Samuel Cocking (19 March 1845 in Camberwell London – 26 February 1914 in Yokohama, Japan) was a merchant in Yokohama arriving in 1869, shortly after the “Opening of Japan”. Although he was born in Ireland, he moved with his parents to Australia at a young age and grew up mostly in Melbourne. In Japan he is known for the large greenhouse (660 m2) and gardens that he developed in Enoshima that bears his name.

He married Miyata Riki in 1872. Although Cocking and Miyata Riki did not have any children of their own, they adopted Miyata Riki's niece after her mother died at a young age. Cocking is buried in the Miyata family plot in a Buddhist cemetery in Yokohama, which was unusual for foreigners living in Japan at that time. Most foreigners (including Cocking's younger sister Florence who died shortly after joining her brother in Japan) were interred at the foreigners cemetery in Yokohama.

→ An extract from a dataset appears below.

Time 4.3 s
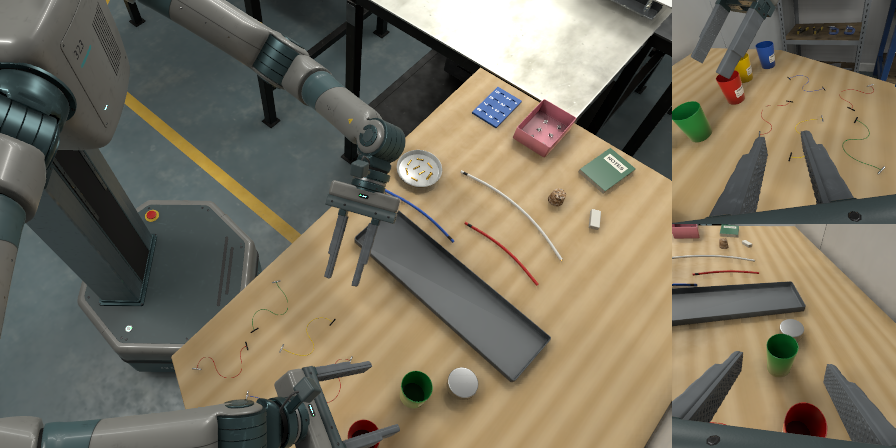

His company, “Cocking & Co” specialized in trading Japanese curios, art and antiques as well as importing chemicals, drugs, scientific and laboratory apparatus. He imported carbolic acid (phenol) which was used as a disinfectant, particularly against cholera. It is noted during one cholera outbreak he distributed his stock of carbolic acid free of charge. He exported peppermint oil – refined from peppermint grown in Yamagata prefecture. He is credited for introducing soap, bicycles, the electric lightbulb to Japan. He was also heavily involved in the fledgling photographic industry in Japan, importing photographic materials and chemicals and organizing the first photographic society in Japan. He also helped the foundation of Konishi Honten, a photographic store that would become Konica.

In 1880, he purchased (in his wife's name) the highlands, including derelict Buddhist shrines, on the island of Enoshima and began building the botanical gardens and a villa. The State Shinto 'Abolish the Buddha. Destroy Sakyamuni' policy Haibutsu kishaku (廃仏毀釈) of the new Meiji government had made the land available.

It was during the years of anti-Buddhist sentiment in Japan that Cocking was heavily involved in the Japanese curios trade. One famous incident involved Cocking being offered the Kamakura Daibutsu for 'a song'. He refused to buy the Daibutsu – no doubt feeling it had too much cultural importance to Japan and should remain in the country.

In 1887, he added a power plant (which was later the origin of the Yokohama Cooperative Electric Light Company). His garden is now operated by the city of Fujisawa as the Samuel Cocking Garden renamed after remains of Cocking's greenhouse were rediscovered during renovation work on the lighthouse and gardens.